Construction on Magnolia Fields, a recreational area located at the corner of Alumni and Magnolia drives, is scheduled to end Oct. 1 — just in time for its first event three days later.
Although the type of event has not yet been determined, Eric Hunter, director of Campus Recreation and manager of the new fields, said the reason behind the $1.4 million complex, funded by student-paid Activity and Service fees, is clear.
“The statistics have shown that USF is already behind on the number of fields we should have for our number of students,” Hunter said. “Magnolia Fields is certainly a step in the right direction there because of the number of complaints we’ve had from students in prior years on the poor condition of our existing fields due to overuse.”
The complex, which began being built in June, will include four fields spread over five acres of land designated for intramural, club and recreational use.
Upon completion, the complex will also serve as a temporary replacement for the intramural fields located on Sycamore Drive. Those fields are also currently under construction.
Magnolia Fields, which will be covered in Bermuda grass, will also include sidewalks and bicycle racks and will be surrounded by roads that have been expanded for better bicycle access.
Jennifer Belmont, Student Government (SG) Senate President, said that the University pinpointed the southwest side of campus as a location for the fields because of the abundant space and the large volume of on-campus residents who currently have to go to the other side of campus to play sports.

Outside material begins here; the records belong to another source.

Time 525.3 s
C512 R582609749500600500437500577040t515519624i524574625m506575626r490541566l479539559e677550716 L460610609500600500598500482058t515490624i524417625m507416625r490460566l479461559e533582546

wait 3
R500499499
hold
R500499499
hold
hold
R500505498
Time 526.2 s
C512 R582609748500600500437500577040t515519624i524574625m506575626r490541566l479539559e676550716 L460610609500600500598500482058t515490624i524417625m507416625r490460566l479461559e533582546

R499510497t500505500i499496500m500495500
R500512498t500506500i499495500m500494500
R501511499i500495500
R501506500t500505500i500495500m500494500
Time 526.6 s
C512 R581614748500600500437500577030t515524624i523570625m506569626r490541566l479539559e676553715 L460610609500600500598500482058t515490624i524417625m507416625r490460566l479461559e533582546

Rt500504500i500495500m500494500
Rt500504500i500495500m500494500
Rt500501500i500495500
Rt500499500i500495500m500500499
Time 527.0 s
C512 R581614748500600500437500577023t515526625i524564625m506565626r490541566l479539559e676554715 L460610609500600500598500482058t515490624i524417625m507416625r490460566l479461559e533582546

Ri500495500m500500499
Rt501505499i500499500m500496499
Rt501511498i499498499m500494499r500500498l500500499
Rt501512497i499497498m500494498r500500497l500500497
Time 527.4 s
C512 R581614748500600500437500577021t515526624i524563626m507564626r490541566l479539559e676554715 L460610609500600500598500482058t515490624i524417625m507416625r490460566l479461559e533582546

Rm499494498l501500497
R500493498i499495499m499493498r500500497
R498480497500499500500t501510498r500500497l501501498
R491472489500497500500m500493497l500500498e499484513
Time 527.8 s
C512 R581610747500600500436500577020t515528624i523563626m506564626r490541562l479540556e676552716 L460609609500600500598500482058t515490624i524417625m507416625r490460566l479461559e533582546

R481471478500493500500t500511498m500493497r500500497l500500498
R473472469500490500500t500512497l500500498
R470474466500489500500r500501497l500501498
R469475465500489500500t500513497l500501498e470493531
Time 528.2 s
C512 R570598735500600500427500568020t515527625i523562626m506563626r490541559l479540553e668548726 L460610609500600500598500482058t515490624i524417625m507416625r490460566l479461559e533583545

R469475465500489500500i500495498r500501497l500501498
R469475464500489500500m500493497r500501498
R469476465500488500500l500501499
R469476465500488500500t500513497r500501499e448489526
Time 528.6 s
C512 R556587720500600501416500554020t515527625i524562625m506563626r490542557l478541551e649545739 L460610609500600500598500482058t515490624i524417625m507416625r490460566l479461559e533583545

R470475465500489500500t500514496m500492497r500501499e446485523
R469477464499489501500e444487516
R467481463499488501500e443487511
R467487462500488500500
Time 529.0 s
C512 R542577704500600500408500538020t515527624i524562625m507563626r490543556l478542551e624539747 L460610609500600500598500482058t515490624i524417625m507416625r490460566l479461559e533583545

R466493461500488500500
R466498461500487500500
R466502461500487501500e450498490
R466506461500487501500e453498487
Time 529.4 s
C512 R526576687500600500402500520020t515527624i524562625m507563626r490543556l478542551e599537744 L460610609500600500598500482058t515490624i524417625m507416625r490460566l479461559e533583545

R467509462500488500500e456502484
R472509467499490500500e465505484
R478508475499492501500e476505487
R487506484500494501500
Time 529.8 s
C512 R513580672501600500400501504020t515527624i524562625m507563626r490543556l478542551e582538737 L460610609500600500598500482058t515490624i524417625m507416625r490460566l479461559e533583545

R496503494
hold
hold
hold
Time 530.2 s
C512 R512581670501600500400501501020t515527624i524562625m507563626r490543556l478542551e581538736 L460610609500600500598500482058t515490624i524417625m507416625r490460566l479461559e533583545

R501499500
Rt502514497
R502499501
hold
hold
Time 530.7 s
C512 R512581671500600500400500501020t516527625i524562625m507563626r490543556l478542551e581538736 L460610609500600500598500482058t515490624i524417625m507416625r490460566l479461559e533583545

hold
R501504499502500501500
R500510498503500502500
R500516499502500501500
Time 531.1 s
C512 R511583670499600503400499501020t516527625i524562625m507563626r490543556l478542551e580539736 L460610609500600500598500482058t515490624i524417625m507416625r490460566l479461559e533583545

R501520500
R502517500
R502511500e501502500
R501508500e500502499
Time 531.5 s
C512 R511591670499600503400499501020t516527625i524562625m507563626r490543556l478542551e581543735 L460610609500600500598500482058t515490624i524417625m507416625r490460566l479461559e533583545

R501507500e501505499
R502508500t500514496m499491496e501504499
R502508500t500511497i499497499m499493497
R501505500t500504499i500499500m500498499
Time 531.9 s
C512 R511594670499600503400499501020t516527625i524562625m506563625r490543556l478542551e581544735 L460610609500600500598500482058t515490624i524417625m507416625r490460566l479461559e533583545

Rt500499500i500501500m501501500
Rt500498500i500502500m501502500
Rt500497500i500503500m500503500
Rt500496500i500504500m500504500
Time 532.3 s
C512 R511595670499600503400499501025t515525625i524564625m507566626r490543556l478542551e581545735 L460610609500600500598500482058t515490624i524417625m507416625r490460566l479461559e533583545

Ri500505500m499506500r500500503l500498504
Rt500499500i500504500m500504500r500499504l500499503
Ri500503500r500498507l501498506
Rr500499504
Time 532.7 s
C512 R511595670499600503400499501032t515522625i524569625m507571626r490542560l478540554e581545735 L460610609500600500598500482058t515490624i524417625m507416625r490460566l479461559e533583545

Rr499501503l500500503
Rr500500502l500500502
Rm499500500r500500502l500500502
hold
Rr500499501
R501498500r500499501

“Because of the nucleus of students that are beginning to live on that side of campus as a result of Juniper-Poplar Hall and the Magnolia Apartments, we felt it was way overdue for us to make sporting facilities for those students,” Hunter said. He said plans for the program passed by a majority vote during a SG senate meeting last school year and that they have received “much support and excitement.”
Nicole Fernung, a sophomore majoring in biology, said she is excited at the prospect of having a field close to her dorm room in Juniper-Poplar Hall.
“Last semester, I played two or three intramural sports, and they all took place at night,” she said. “I had to walk across campus in the dark, sometimes during late hours with SAFE Team. So this field will be much more convenient and a lot safer.”
But Gaby Romero, a junior majoring in psychology and biomedical sciences, said she is concerned about the loss of another parking lot, “especially while freshmen are still allowed to have cars on campus.”
Although the complex will replace parking lot 47, Belmont said additional parking facilities are balancing out those lost to construction.
“Luckily, on this side of campus, though, we have the new Beard parking garage, which evens it out,” she said. “But parking is inevitably going to be redistributed all over campus, and this lot was underutilized.”
Ken Getty, SG chief of staff, said the complex will be a long-term investment for future campus residents.
“Magnolia Fields is something that we really wanted students to be able to use this year,” he said. “We understand that long term also, this side of campus will be getting more residence halls and buildings, and we need to focus on the quality of life for all of those students involved.”